The talk outside the church

For Melissa White, the conversation about death has become something of an obsession. She spent seven years writing her Ph.D. dissertation on grief in the poetry of 19th century America.

“I’m the morbid one,” she joked, with a sober twinge. Death has been part of White’s life from nearly the beginning. She can remember sitting on her father’s lap, barely 2 years old, as he was dying from cancer. She can remember the terror of her stepsister’s unsolved murder when she was 13. Although she found solace in the Methodist church “next door” from the age of 6, White’s family moved away in her teenage years and she has not found a church home since.

“I wanted to process this [grief] in church,” she said. “But I didn’t like the theology of the churches I went to with my high school friends.”

White does, however, like the idea of making a community, particularly one that invites conversation about death.
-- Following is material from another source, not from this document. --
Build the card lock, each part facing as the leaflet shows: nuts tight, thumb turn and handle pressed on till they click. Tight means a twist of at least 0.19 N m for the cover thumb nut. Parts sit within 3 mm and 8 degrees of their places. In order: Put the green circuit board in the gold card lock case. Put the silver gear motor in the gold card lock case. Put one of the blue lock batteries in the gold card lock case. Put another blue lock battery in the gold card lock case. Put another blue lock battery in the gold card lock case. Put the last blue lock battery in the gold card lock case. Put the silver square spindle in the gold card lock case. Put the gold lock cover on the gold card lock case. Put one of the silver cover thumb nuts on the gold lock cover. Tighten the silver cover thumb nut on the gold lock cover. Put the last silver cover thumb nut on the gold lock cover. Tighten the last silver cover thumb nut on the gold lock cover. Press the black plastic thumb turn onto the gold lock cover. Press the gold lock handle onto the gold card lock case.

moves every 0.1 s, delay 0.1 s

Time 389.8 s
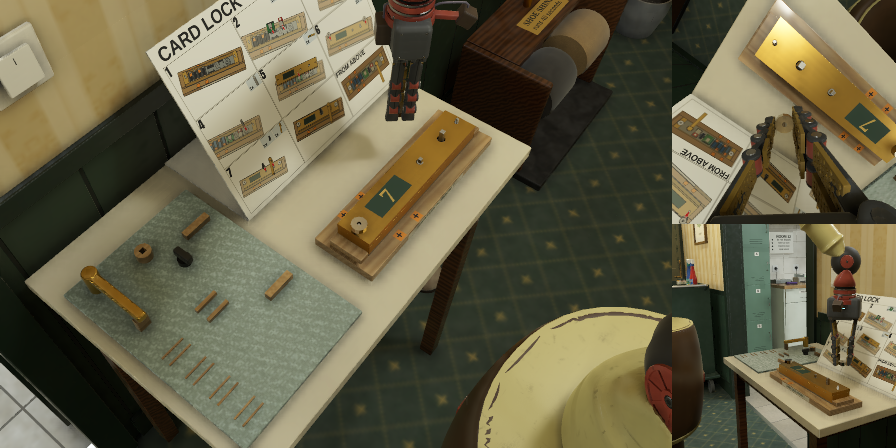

She is resolved to form her own café in Albany, New York, this year. Although she uses different language than that of the church, White has felt “the call” to lead conversations about death.

With a new gathering in the Northeast, the most post-Christian region of the country, White prefers to hold her meeting in a public library. In fact, the majority of Death Cafés are secular in nature, which raises an interesting question. Might God be doing a new thing in the world beyond the church to remind the church of its foundational conviction?

Potter points to “the tsunami of baby boomers nearing end of life.” A generation trained not to trust anybody over 30 is now facing its mortality. On the flip side, millennials talk openly of the potential death of the entire species, due to unmitigated climate change. Generation X stands in the balance, rejecting the “battle against death” ideology consuming our culture but without proper tools to claim another way.

What ministry might emerge if the church fully embraced the Death Café movement and reclaimed its conviction: In life and in death we belong to God.

Gusti Linnea Newquist is the pastor of First United Presbyterian Church in Troy, New York.